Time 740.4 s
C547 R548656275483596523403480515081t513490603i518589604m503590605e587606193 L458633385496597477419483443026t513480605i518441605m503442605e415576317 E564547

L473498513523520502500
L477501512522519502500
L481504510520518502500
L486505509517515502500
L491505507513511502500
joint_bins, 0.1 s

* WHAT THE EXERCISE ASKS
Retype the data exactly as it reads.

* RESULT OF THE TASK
Time 740.4 s
C547 R548656275483596523403480515081t513490603i518589604m503590605e587606193 L458633385496597477419483443026t513480605i518441605m503442605e415576317 E564547

L473498513523520502500
L477501512522519502500
L481504510520518502500
L486505509517515502500
L491505507513511502500
joint_bins, 0.1 s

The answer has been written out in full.